Around this time, the whisper goes round that “Brad’s here”. I’ve been loudly announcing to anyone who will listen that I went off Brad when he broke up with Jennifer Aniston, which is all very well in theory but becomes untenable at the moment I get close enough for my boob to get in the way of his acting. Pushed into him, it turns out he has proper star power. He may not actually glow but he certainly seems to. He’s taller than you’d think; his skin’s better and his eyes look right through you. It’s enough to freeze you in your tracks, even if you’re still trying really hard to pretend there are fast zombies behind you. There may well be a reason why they’ve let him have charge of the most expensive zombie film ever made.

Still, there’s the running zombies, the wild deviation from the book, the lack of blood in order to secure a PG-13 rating inAmerica. I am starting to worry I am in the worst zombie film ever.

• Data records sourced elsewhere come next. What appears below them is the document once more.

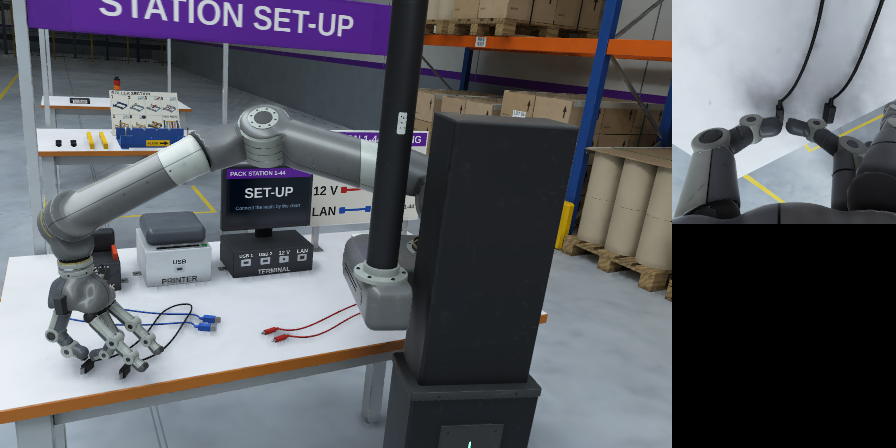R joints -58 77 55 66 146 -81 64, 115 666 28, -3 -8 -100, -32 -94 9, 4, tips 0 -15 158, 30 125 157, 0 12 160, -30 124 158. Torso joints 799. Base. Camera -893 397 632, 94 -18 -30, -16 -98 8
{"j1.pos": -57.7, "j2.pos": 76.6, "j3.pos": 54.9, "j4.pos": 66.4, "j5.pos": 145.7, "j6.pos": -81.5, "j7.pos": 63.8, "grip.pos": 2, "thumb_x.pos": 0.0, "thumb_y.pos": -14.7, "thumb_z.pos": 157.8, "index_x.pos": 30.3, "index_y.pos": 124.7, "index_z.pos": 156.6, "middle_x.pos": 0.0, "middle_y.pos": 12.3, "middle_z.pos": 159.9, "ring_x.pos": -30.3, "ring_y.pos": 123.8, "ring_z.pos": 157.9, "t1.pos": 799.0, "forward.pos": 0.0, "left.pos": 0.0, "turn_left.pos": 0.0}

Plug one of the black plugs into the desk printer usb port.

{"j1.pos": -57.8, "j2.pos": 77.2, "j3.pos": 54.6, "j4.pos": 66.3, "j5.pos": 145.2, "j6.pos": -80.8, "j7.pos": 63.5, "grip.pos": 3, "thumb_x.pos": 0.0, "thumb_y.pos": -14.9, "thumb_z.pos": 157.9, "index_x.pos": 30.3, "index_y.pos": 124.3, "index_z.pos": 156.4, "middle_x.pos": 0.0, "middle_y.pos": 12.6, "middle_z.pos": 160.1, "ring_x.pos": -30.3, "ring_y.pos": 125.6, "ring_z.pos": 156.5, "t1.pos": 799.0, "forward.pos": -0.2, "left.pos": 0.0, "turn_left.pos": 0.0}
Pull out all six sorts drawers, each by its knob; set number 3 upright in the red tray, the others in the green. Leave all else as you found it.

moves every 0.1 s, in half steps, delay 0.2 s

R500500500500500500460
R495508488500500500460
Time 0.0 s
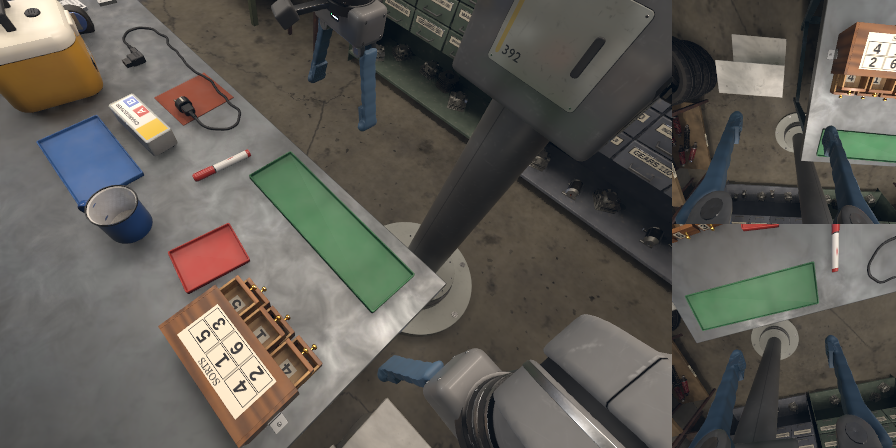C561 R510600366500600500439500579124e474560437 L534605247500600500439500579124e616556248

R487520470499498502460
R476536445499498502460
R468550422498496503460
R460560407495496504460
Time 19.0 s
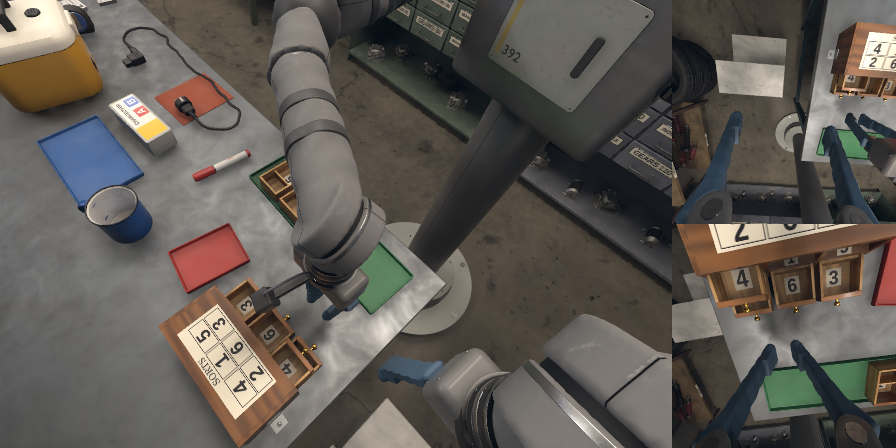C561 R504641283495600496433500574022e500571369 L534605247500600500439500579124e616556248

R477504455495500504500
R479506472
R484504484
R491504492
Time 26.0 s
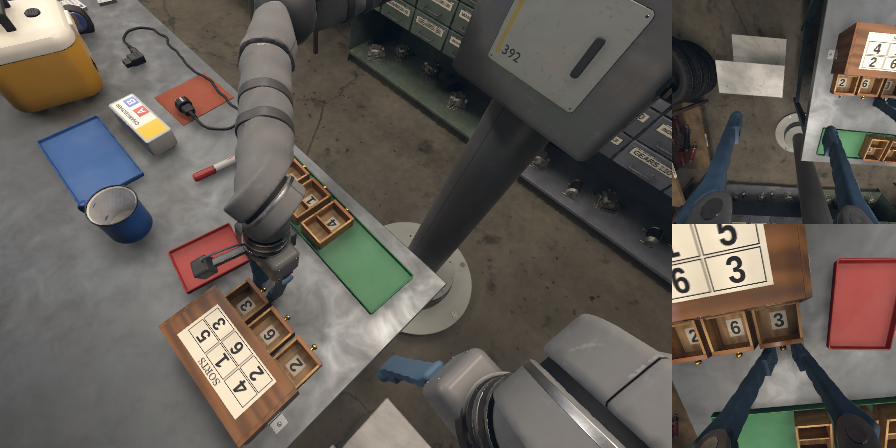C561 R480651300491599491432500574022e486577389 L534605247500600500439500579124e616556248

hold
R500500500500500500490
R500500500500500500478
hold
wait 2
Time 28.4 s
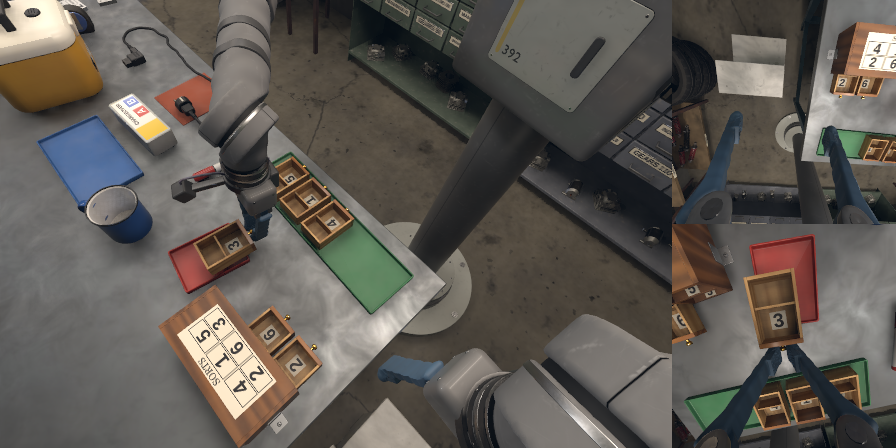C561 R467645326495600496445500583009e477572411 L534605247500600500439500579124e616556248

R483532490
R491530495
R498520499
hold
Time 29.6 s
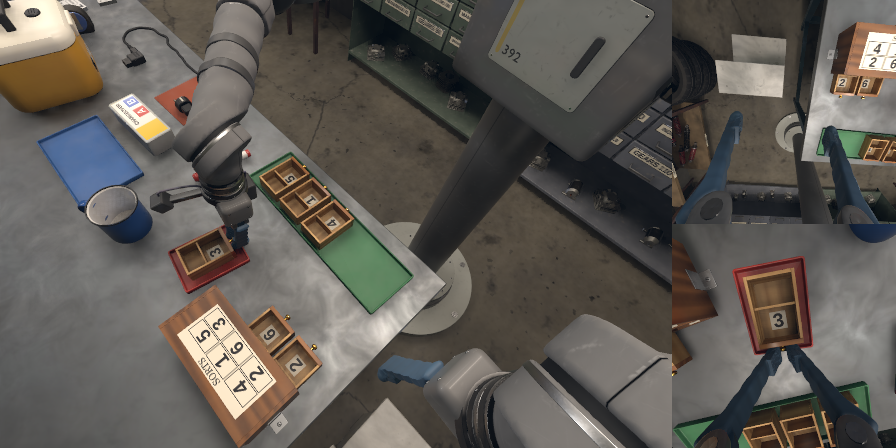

In the following months it’s a concern that will echo around the world. Delays, a hasty rewrite by Lost co-author Damon Lindelof, reshoots, a budget out of control: it all seems to bode badly. Vanity Fair runs a cover story about Brad’s “epic battle” to get the film made, and The Guardian and The Daily Mail briefly agree for long enough to ask whether World War Z is going to be the “most expensive flop of all time”.

It may not be his baby any more but Brooks says we should wait to see the film before we rush to judgement. “I grew up in Hollywood, so I take those sorts of articles with a grain of salt,” he says. “I’m old enough to remember Richard Dreyfuss on Johnny Carson saying, ‘Listen, I was just in this movie, you don’t want to see it, it’s terrible, it’s going to be a disaster. It’s called Jaws’.”

Like Brooks, I’ll find out this week whether WWZ is more Jaws or John Carter. First-look reviews actually appear to be pretty positive – with an 80 per cent fresh rating on Rotten Tomatoes at the time of writing, it would appear that glowing Brad still has it.

“Even if this thing is an amazing mega hit, which it may well be – I mean, they keep having these test screenings and everyone who comes out keeps raving – I cannot share in the glory. I had nothing to do with it,” insists Brooks. “If people come up to me and say, ‘I loved the book’, I will definitely accept their congratulations. But if people come up to me and say, ‘I loved the movie’, I’ll say, good for you – go tell Marc Forster or Brad Pitt or Paramount… Or you! You were a great extra. You have done more to make this movie a success than me.”

Glad as I am to have been recognised by the world’s most famous zombie expert, and as worried as I am that my Hollywood debut is going to be a stinker, I’m not going to lie: as the opening credits come up in our local IMAX, I’ll be whispering the extras’ prayer – please, God, please just let me be in it.